Talking Tough
Tough forward guidance, curve inversion immersion, fiscally driven consumption, year-end rally update
Seasonality around Thanksgiving is favorable, the World Cup begins Sunday, which will prove a distraction for us, with the holiday and market outlook season looming large. As is our tradition, we will begin with a standard outlook note for the year ahead covering our expectations for the economy, policy and markets in 2023. The following week we will release a note focusing on several secular macro trends we expect to persist for multiple years. We will wrap up our outlook series with our year in review note, in part to help those of you that write similar notes for your clients. Our plan is to publish the first note on December 3rd.
Tough Talk
Thursday morning’s 50-point drop in the S&P 500 and 11bp increase in 2-year Treasuries that pushed 2s10s to -69bp, due to FOMC participant tough talk, culminating with St. Louis Fed President Bullard’s Taylor Rule hypothetical, reminded us of the Friday following the June 2021 FOMC meeting. We got up early that morning to lead off CNBC Squawk Box and delivered a message that, although were quite bearish on the inflation outlook, we did not believe the Committee was ready to start the normalization process. Later in the show Bullard contradicted our message, and 10 minutes after that a bear strolled in front of our office window. As it turns out, Bullard’s hawkish message caused us to get caught offsides due to the 3Q21 inflation soft patch. We don’t believe Bullard misrepresented the Committee’s view. Instead, the combination of the 3Q21 inflation soft patch and the administration’s delay in nominating a Fed Chair caused the FOMC to delay the start of the tightening process.
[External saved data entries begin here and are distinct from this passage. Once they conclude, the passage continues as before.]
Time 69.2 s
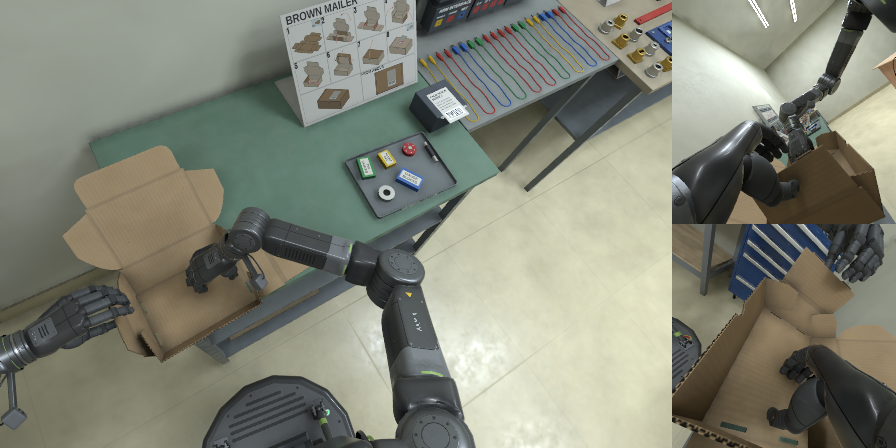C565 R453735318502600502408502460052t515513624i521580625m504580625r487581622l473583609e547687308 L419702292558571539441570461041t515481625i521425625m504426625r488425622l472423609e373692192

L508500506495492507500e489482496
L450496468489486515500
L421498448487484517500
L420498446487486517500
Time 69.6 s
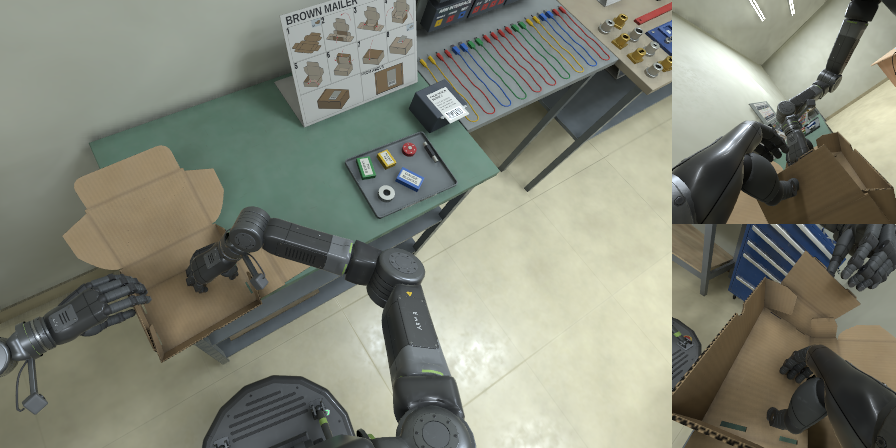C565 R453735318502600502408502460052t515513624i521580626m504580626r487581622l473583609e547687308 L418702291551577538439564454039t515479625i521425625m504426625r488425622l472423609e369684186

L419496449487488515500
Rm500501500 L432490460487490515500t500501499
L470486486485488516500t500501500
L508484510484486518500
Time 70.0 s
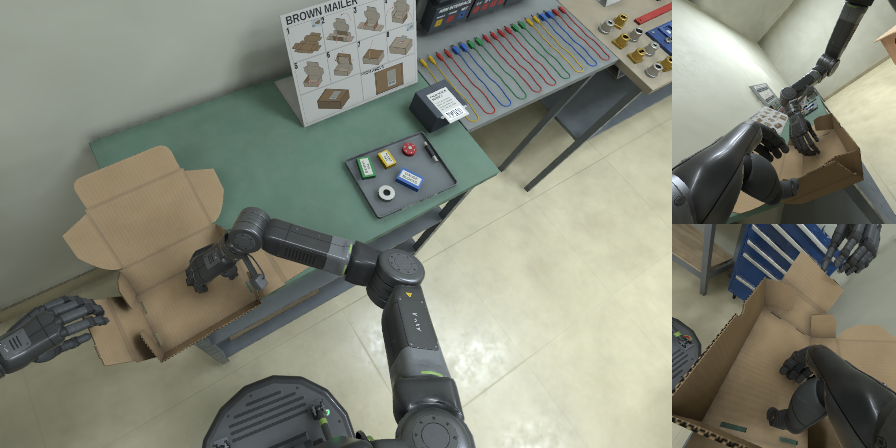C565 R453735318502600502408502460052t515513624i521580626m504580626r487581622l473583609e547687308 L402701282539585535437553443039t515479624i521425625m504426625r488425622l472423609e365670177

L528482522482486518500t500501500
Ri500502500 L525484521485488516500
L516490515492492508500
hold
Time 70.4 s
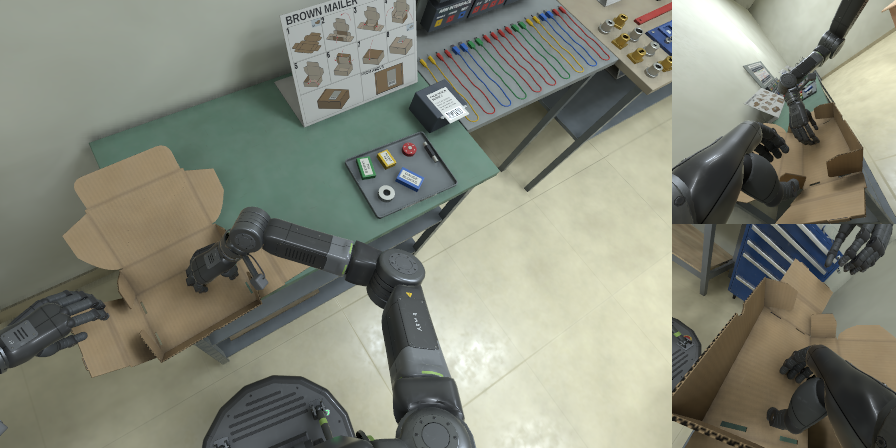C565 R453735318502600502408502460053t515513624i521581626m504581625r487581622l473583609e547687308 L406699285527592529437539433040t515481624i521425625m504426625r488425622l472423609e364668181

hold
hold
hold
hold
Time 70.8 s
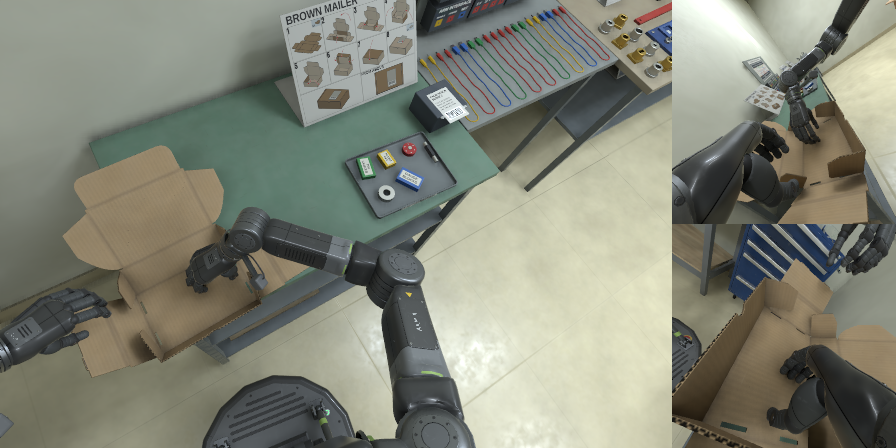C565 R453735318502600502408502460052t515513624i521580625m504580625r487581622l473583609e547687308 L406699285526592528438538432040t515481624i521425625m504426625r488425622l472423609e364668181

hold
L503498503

The key to our approach is to make runs behind the defense without getting caught offsides (forget the Gretzky hockey quote, the World Cup begins tomorrow). With that in mind, October single family housing starts fell 6.1% from September and 29% from January. We heard plenty of openings for a Fed pause following a December hike. These openings include Vice Chair for Monetary Policy Brainard’s discussion of wage growth deceleration and global spillover effects, San Fran President Daly’s acknowledgement that shelter costs have peaked and goods prices are cooling rapidly, Waller noting the Zillow House Price Index through October had slowed sharply from the peak in the spring, and Bullard acknowledging weakness in housing and expecting rapid disinflation once the process begins (it has begun, Jim). What we took away from the overabundance of Fed communication this week is that they agreed to slow the pace, that is to say the front-loading process is complete and additional 75bp hikes would require a highly improbable reversal in inflation. The speakers also all appear to buy into the power of their communication strategy. Consequently, in many cases attempts to sound vigilant and focused on the inflation mandate are incongruous with commentary on inflation following cooler October average hourly earnings, the Atlanta Fed wage tracker, CPI, PPI and import prices reports. In other words, they are getting close to a pause but think the markets, and real rate curve in particular, need tough talk, until they don’t.